The 42,44Ca(p, t) 40,42Ca reactions at 26.5 MeV

Abstract

The 42Ca and 44Ca(p, t) reactions at 26.5 MeV have been examined with a triton energy resolution of 110 keV. Differential cross sections were obtained for six levels in 40Ca and eleven levels in 42Ca below an excitation energy in both nuclei of approximately 5 MeV; they are compared with theoretical angular distributions calculated using the zero-range distorted wave Born approximation (DWBA) in the two-nucleon transfer formalism of Glendenning. Woods-Saxon wave functions described the bound states of each of the individual transferred neutrons.

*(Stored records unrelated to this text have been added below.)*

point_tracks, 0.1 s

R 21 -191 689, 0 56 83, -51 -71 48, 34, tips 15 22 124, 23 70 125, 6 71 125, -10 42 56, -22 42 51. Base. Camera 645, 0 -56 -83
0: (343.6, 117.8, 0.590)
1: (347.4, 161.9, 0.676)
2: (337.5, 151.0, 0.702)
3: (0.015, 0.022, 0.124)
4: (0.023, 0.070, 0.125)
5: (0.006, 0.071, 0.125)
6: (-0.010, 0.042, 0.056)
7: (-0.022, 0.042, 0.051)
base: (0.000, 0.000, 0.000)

The theoretical predictions for a given transition were found to be extremely sensitive to optical-model parameters, well parameters and shell-model configurations of the wave functions of the transferred neutrons. Therefore only qualitative information could be extracted from the data. In the 42Ca(p, t) 40Ca reaction, the first excited 0 + state at 3.35 MeV was excited approximately 13% as strongly as the ground state. This is inconsistent with this state being a pure two-hole-two-particle configuration if pure shell-model ground state configurations are assumed. In the 44Ca(p, t) reaction, the first excited 0 + state in 42Ca at 1.84 MeV was excited only 2% as strongly as the ground state; this is consistent with a predominantly four-particle-two-proton-hole configuration for this state. The proton elastic differential cross sections for 42Ca were measured to aid in the selection of proton optical-model parameters.